My father of Blessed memory, Rabbi Meshulem Weiss (aka Sonny) passed away at the age of 79 almost one year ago. Although my father never lived in Israel, he left instructions for his body to be flown from the USA and buried in Israel, which it was, on a Sabbath eve, a day after the USA (fortunately) lifted its ban on flights to Israel during Operation Protective Edge.
As is our custom, I took upon myself to “daven” with a minyan for the forthcoming 11 months after his death, 3 times daily, in order to recite the kaddish. Not that having kaddish said for him was going to be a problem. My father was blessed with 4 daughters, and 11 sons who would all be reciting the kaddish for him. On most days during those 11 months I also took it upon myself to lead the services as well.
Anyone who has taken upon themselves the commitment of reciting the kaddish for the required 11 months knows full well the challenge this commitment can be. Every single day. 3 times a day. Finding a minyan. Summer, Fall, Winter and Spring. Sometimes very early in the morning and sometimes smack in the middle of a group tour during the day and sometimes late at night. 11 months straight. No days off. None. Not always an easy task. But we do it.
My particular situation was a bit unique in that I am a licensed tour guide in Israel, meaning that I am more on the road than at home. Again, for those who travel a lot they know exactlty what I am talking about. The challenge only intensifies when you are on the road.

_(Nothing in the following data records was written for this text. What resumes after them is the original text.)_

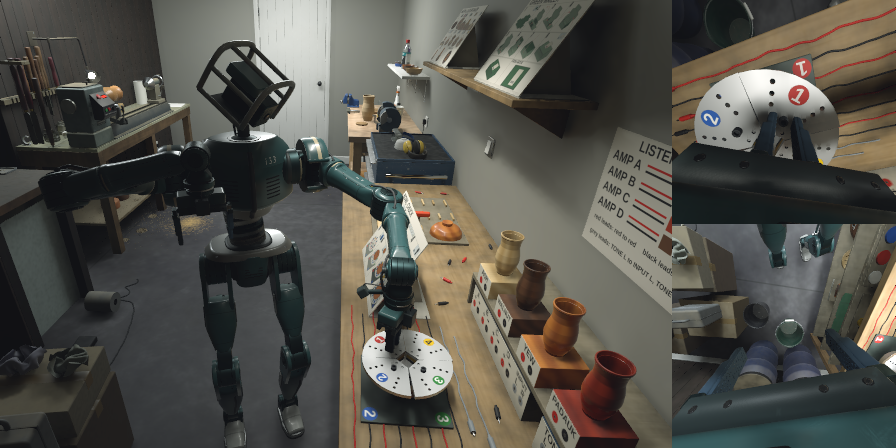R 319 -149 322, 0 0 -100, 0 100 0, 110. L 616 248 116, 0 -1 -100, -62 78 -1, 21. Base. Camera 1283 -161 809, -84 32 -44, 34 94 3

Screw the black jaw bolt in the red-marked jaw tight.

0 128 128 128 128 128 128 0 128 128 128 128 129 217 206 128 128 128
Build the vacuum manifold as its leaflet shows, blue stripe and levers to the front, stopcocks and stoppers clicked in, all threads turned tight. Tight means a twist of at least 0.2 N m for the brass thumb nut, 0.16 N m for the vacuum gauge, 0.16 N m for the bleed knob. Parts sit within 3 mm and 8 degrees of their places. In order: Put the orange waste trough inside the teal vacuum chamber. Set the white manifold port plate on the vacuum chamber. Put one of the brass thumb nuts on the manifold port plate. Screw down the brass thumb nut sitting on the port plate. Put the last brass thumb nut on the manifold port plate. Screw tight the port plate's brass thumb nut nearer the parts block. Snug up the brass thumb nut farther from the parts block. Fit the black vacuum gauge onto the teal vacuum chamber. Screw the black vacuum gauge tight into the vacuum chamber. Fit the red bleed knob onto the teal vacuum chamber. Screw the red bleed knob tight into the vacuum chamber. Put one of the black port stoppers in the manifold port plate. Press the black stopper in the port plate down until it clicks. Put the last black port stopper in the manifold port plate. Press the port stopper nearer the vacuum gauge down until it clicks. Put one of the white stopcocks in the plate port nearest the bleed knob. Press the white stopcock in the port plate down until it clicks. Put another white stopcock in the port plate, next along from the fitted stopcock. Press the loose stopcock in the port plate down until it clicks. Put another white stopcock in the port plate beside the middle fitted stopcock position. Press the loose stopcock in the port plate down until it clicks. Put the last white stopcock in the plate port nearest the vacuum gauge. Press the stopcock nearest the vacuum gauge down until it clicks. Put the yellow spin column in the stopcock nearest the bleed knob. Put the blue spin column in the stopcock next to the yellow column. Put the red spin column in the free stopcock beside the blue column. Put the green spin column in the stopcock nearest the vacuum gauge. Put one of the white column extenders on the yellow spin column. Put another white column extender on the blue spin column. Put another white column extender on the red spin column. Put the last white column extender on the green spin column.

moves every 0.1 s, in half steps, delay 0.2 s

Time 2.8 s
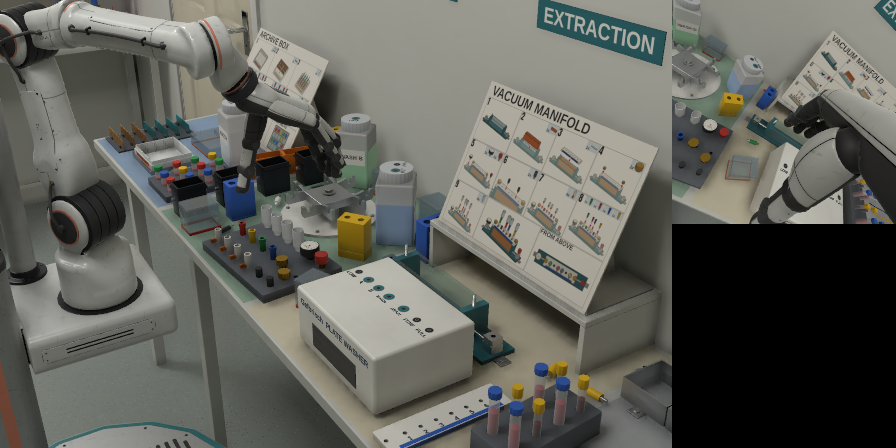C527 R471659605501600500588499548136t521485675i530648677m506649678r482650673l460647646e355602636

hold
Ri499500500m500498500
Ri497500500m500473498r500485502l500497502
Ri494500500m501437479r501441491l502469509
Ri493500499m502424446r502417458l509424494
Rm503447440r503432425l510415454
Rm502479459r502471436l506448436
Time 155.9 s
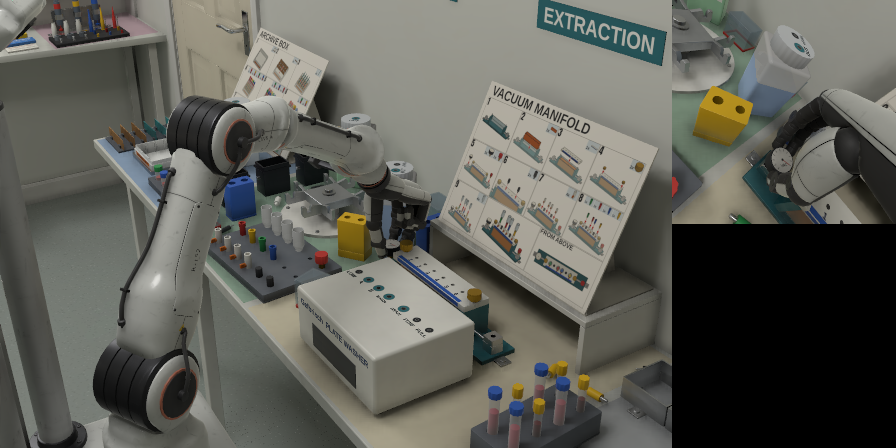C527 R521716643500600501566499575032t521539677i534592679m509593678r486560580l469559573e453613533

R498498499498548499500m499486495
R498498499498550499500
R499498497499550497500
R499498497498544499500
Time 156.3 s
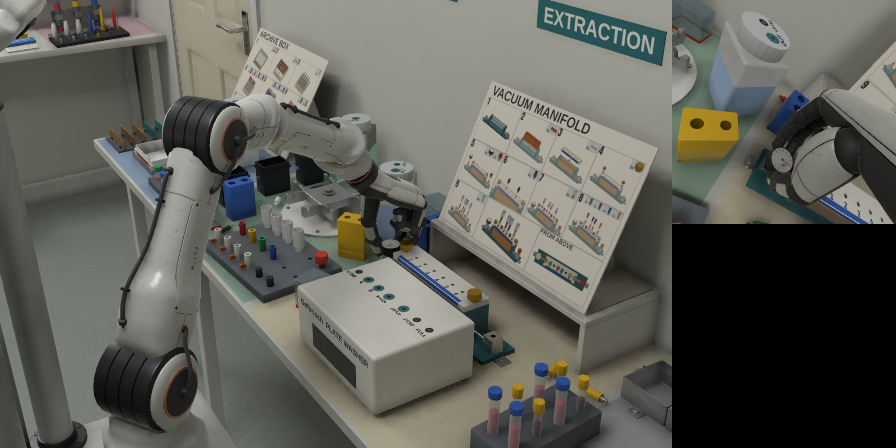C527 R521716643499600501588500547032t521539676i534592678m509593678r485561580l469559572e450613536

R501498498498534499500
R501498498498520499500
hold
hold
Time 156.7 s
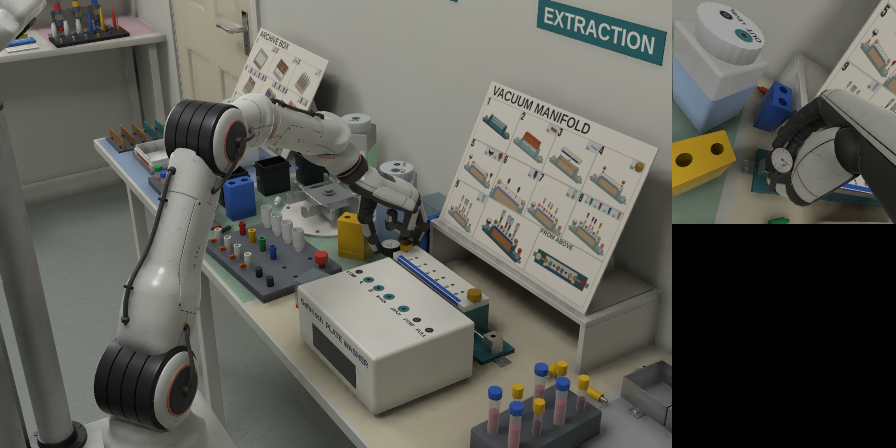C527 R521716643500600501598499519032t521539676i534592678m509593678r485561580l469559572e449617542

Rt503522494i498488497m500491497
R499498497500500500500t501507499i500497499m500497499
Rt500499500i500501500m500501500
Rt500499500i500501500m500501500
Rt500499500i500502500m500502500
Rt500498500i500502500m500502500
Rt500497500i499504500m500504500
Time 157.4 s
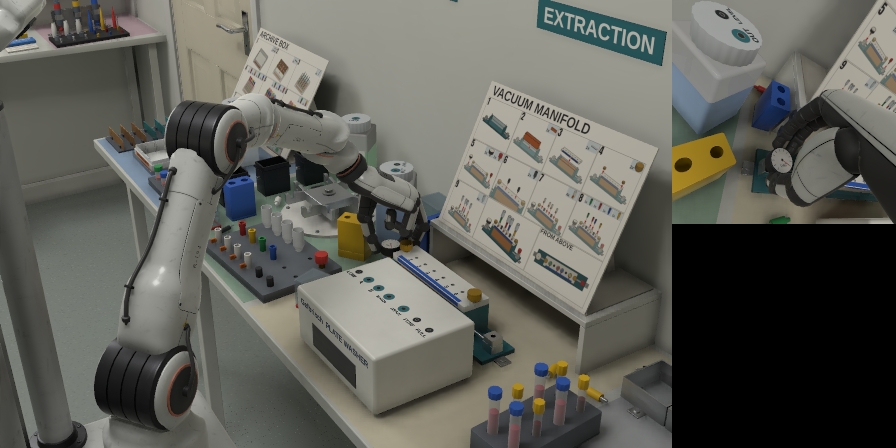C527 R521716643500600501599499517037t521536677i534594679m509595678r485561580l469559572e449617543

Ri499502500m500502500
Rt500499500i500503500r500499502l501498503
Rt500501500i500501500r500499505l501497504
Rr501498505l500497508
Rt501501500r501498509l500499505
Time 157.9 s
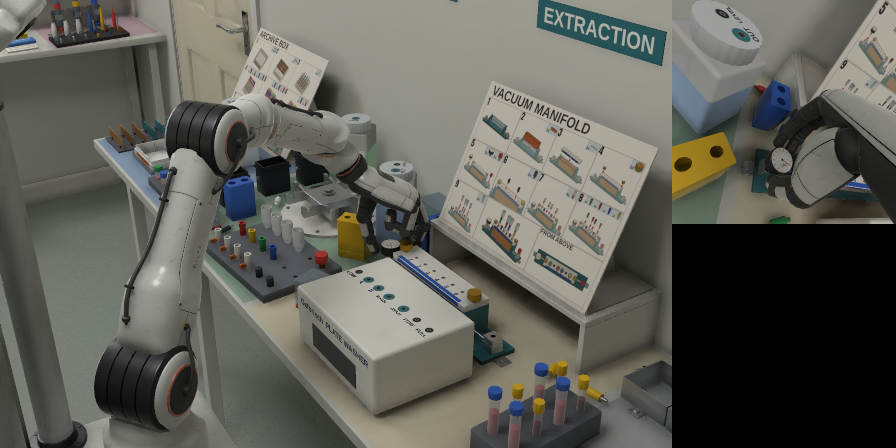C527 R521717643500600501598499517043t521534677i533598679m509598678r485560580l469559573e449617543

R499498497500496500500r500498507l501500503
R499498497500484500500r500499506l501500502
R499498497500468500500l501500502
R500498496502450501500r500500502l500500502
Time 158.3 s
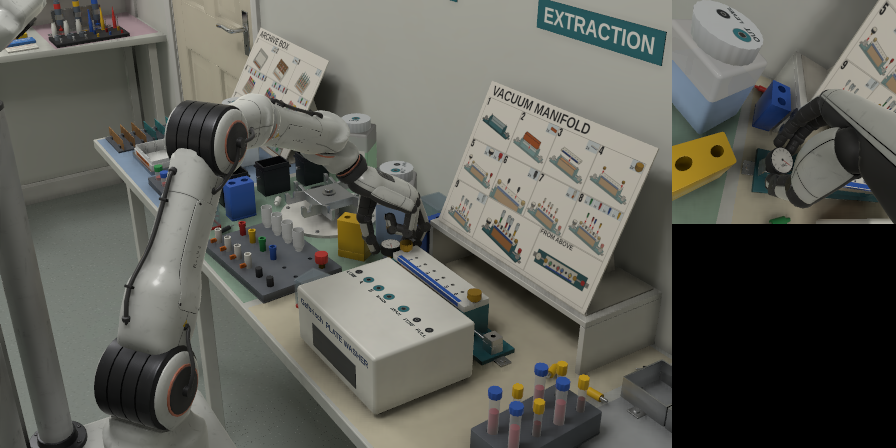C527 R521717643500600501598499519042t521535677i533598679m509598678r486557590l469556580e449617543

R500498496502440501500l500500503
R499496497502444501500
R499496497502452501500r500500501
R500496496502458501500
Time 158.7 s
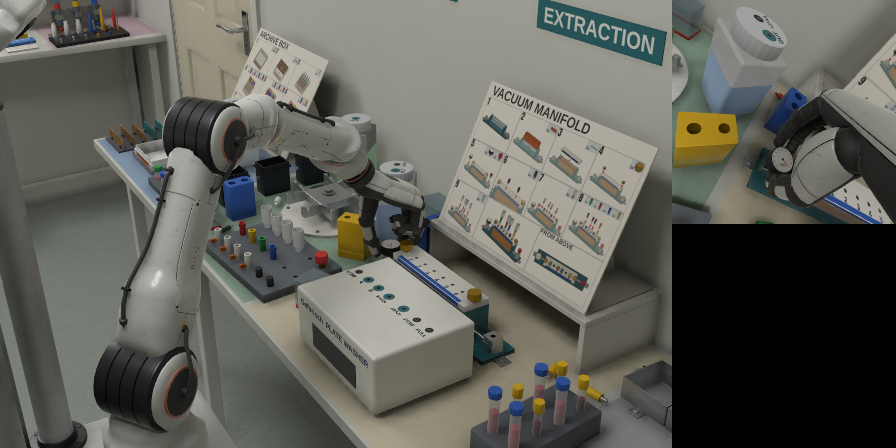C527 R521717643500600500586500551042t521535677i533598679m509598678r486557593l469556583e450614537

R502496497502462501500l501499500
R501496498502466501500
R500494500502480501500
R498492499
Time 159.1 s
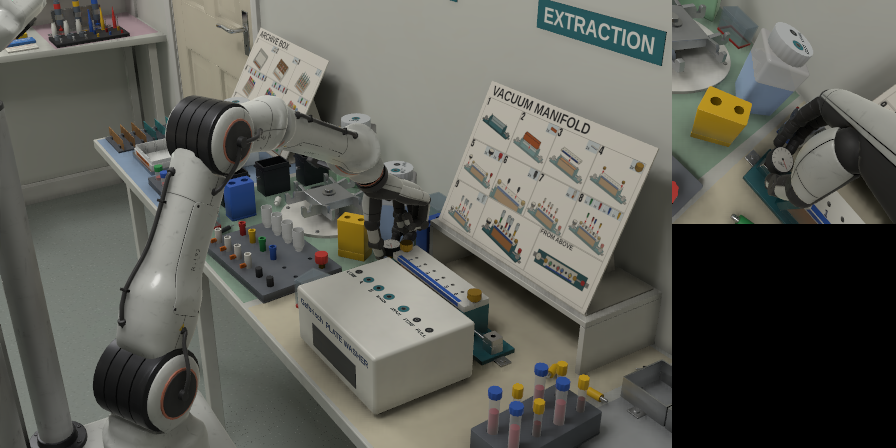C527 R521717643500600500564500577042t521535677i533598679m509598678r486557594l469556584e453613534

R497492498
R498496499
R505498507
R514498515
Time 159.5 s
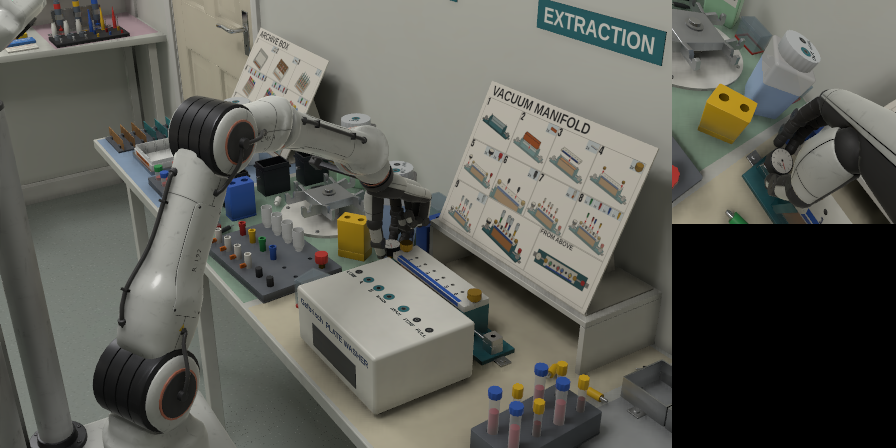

In the end, I feel that I have experienced something quite unique this year. In the course of these past 11 months I have davened with countless minyanim from all over the country, and from all over the religious spectrum. From Kiryat Shmona with Tunisians to Eilat in a hotel. From Tel Aviv with Mashichistim to Tiberias with the Karliner. From Kever Rachel in Beit Lechem to Maarat Hamachpela in Hebron to the the Rashbi in Meron, Rabbi Meir Baal Haness and with the Ari in Safed. I have davened these 11 months in the airport, on the Syrian border, in Yeshivas, Daybreak minyanim, Kibutzim, Shtieblach, with Brestlover at the Tomb of Dan and in Kfar Chabad. From Afula to Haifa, from Maale Adumim to Maale Gilboa, to Beit Shean to Shoham to the Kineret. From Yad Vashem to Sharei Tzedek hospital and to the Kotel in Jerusalem.
And of course in my most favorite of places, my hometown of Mitzpeh Yericho, a community of 400 families with over a dozen places to daven.
It has been a ride, one which quite honestly I am relieved to be off of. The pressure at times was quite great. Fortunately today with Apps like Find a Minyan and Waze it is quite doable.
In my businees we have all kinds of specialty tours such as those dedicated to visiting the many wineries Israel has to offer. The minyan tour I was on this year, taking me into such a wide variety of communities throughout Israel is a trip we should all seriously consider.